3. Local policy-makers be given the results, implications, conclusions, and recommendations of this study.
4. Local policy-makers meet briefly with the leaders of area civic, scholastic, ecclesiastical and business organizations and share the information secured from this study, and request volunteers to participate is community self-development.
5. Local policy-makers meet with volunteers and share content and design suggestions for problem-based learning activities.
6. Volunteers record quality of life and well being related opinions and perceptions of participants and members of the community selected at random.
7. These opinions and perceptions are monitored over time for the purpose of continued research.
Summary
People are social animals; it is their nature to desire and earnestly try to help one another, especially those we see as vulnerable. This desire evolved as an adaptation to improve survival of the individual and the group. It is evidenced by our emotional and psychological need to be a part of something, and the physiology of our cooperative learning processes.
In a sincere desire to understand and improve quality of life, people have created efficient, quantifiable methods of community development. In doing so, we purposefully distanced ourselves from each other; and, from the problems of, and accountability, to others. What we could not know was that when we were left with only personal difficulties to overcome, we would begin to question our self-worth.
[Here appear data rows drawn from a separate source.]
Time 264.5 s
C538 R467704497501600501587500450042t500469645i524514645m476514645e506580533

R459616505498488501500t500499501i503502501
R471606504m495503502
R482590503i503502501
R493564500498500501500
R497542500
And significantly, when unknown others met these needs, we became increasingly disconnected and dependent.
Consequently, we recognized less value in ourselves and distrusted most others. Simultaneously, our reduced interaction, and limited view of what constituted intelligence, we began to grossly underestimate each other. This required that we create and fund more programs to care for the incompetence of those around us, and so the disintegration of communities has continued.
Along the same lines, as currency and productivity-based relationships replaced obligation-based relationships, the association of people driven by need became something that could easily be measured and reliably predicted. An individual’s worth now meant what that person could demand in the marketplace. The myth of economy being the basis of quality of life was built upon this foundation. Correlations were made between poverty and unhealthy behaviors leading to poor quality of life. Yet, there is much in evidence to question such a correlation. Clearly, it is healthy human interrelationships that produce strong economies and improved quality of life, not the reverse.
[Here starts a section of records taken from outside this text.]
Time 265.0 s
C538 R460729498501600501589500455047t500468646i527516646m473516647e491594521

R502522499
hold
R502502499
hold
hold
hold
Churches, social clubs, athletic teams, professional business groups, educational institutions, and civic organizations are examples of environments where associational-functional groups are found. These groups are voluntary, recognize one another as associates, and are together for a purpose. As a rule they accept each other’s individual talents and encourage participation from all. Membership in these organizations tended to carry a great deal more weight/prestige/significance even three decades ago, but even they have been weakened but the lack of internal cross-functional relationships and external surrogates.
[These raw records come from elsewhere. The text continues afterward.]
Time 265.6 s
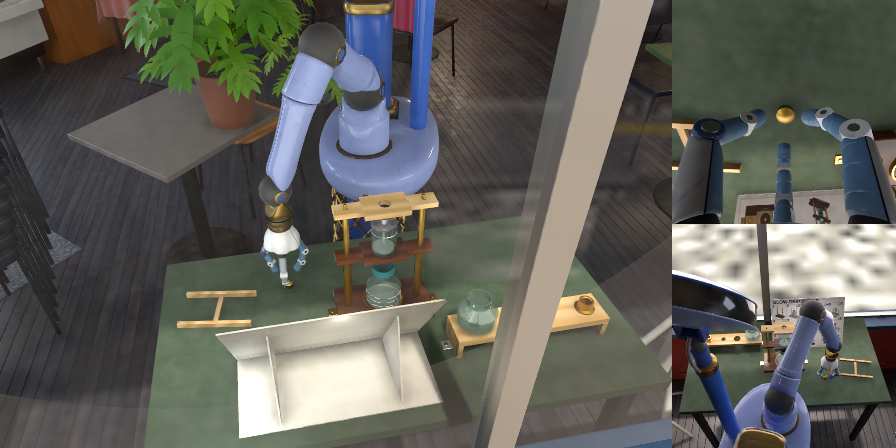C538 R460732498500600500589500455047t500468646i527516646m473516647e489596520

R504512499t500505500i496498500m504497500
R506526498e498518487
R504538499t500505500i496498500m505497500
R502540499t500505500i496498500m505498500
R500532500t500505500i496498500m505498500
Nonetheless, by their nature, they still offer the most fertile bed for the regeneration of community well being in terms of cooperation and collaboration for the attainment of common goals. A process containing the above characteristics allows the community to define its needs and challenges, and proceed through the consequent transition to transformation, balance to imbalance, cycles. There are no set instructions, no rigid framework. If the group wishes to surmount the chosen challenge, they must decide the timeframe, method, plan of action, among themselves, and carry the plan through to fruition on their own. In all likelihood, disparate groups will discover similar goals and begin coordinating efforts resulting in a budding effect that will then follow its own progression through stability and instability. It is this process that will compliment, reinforce, and propagate what is begun within a few groups. The model will function as a process and will evolve with the community.